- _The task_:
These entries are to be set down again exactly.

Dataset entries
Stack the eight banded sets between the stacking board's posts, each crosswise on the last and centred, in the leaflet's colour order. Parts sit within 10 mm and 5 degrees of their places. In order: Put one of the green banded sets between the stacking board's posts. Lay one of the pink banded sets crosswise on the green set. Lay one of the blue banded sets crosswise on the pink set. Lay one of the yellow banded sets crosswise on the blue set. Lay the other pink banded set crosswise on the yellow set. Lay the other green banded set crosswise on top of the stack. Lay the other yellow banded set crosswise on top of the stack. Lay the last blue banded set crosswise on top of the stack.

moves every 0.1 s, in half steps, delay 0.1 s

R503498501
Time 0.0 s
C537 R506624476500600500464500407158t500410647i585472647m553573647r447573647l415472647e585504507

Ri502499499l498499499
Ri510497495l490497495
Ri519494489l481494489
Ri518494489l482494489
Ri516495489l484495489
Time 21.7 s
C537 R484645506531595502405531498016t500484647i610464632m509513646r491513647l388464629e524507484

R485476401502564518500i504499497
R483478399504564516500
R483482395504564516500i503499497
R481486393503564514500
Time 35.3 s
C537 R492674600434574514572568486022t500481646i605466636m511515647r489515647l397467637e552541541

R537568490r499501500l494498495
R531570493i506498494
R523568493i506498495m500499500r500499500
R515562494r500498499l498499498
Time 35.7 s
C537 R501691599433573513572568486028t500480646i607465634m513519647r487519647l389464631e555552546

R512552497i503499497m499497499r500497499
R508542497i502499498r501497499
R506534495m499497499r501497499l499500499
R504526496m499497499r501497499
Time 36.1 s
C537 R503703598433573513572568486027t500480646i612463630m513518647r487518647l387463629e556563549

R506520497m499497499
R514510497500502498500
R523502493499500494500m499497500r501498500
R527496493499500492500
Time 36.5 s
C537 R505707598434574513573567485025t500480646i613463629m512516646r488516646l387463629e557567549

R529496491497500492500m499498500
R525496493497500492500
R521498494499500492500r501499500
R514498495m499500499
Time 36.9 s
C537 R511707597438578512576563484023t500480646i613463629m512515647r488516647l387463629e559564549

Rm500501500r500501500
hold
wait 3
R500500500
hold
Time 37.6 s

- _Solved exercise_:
Stack the eight banded sets between the stacking board's posts, each crosswise on the last and centred, in the leaflet's colour order. Parts sit within 10 mm and 5 degrees of their places. In order: Put one of the green banded sets between the stacking board's posts. Lay one of the pink banded sets crosswise on the green set. Lay one of the blue banded sets crosswise on the pink set. Lay one of the yellow banded sets crosswise on the blue set. Lay the other pink banded set crosswise on the yellow set. Lay the other green banded set crosswise on top of the stack. Lay the other yellow banded set crosswise on top of the stack. Lay the last blue banded set crosswise on top of the stack.

moves every 0.1 s, in half steps, delay 0.1 s

R503498501
Time 0.0 s
C537 R506624476500600500464500407158t500410647i585472647m553573647r447573647l415472647e585504507

Ri502499499l498499499
Ri510497495l490497495
Ri519494489l481494489
Ri518494489l482494489
Ri516495489l484495489
Time 21.7 s
C537 R484645506531595502405531498016t500484647i610464632m509513646r491513647l388464629e524507484

R485476401502564518500i504499497
R483478399504564516500
R483482395504564516500i503499497
R481486393503564514500
Time 35.3 s
C537 R492674600434574514572568486022t500481646i605466636m511515647r489515647l397467637e552541541

R537568490r499501500l494498495
R531570493i506498494
R523568493i506498495m500499500r500499500
R515562494r500498499l498499498
Time 35.7 s
C537 R501691599433573513572568486028t500480646i607465634m513519647r487519647l389464631e555552546

R512552497i503499497m499497499r500497499
R508542497i502499498r501497499
R506534495m499497499r501497499l499500499
R504526496m499497499r501497499
Time 36.1 s
C537 R503703598433573513572568486027t500480646i612463630m513518647r487518647l387463629e556563549

R506520497m499497499
R514510497500502498500
R523502493499500494500m499497500r501498500
R527496493499500492500
Time 36.5 s
C537 R505707598434574513573567485025t500480646i613463629m512516646r488516646l387463629e557567549

R529496491497500492500m499498500
R525496493497500492500
R521498494499500492500r501499500
R514498495m499500499
Time 36.9 s
C537 R511707597438578512576563484023t500480646i613463629m512515647r488516647l387463629e559564549

Rm500501500r500501500
hold
wait 3
R500500500
hold
Time 37.6 s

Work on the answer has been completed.